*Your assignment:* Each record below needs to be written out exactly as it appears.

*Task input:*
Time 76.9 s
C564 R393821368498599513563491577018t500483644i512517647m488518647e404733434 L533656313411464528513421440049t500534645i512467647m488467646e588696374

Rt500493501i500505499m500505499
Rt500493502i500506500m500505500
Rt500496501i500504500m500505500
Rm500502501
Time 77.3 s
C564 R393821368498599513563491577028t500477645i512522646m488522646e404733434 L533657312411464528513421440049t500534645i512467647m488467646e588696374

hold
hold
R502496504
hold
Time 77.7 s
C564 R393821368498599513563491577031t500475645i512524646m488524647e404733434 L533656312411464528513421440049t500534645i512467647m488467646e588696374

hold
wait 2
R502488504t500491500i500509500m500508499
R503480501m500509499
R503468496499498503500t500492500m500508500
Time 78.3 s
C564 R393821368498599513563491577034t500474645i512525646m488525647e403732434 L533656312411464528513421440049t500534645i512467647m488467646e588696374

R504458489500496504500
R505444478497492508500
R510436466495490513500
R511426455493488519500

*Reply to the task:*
Time 76.9 s
C564 R393821368498599513563491577018t500483644i512517647m488518647e404733434 L533656313411464528513421440049t500534645i512467647m488467646e588696374

Rt500493501i500505499m500505499
Rt500493502i500506500m500505500
Rt500496501i500504500m500505500
Rm500502501
Time 77.3 s
C564 R393821368498599513563491577028t500477645i512522646m488522646e404733434 L533657312411464528513421440049t500534645i512467647m488467646e588696374

hold
hold
R502496504
hold
Time 77.7 s
C564 R393821368498599513563491577031t500475645i512524646m488524647e404733434 L533656312411464528513421440049t500534645i512467647m488467646e588696374

hold
wait 2
R502488504t500491500i500509500m500508499
R503480501m500509499
R503468496499498503500t500492500m500508500
Time 78.3 s
C564 R393821368498599513563491577034t500474645i512525646m488525647e403732434 L533656312411464528513421440049t500534645i512467647m488467646e588696374

R504458489500496504500
R505444478497492508500
R510436466495490513500
R511426455493488519500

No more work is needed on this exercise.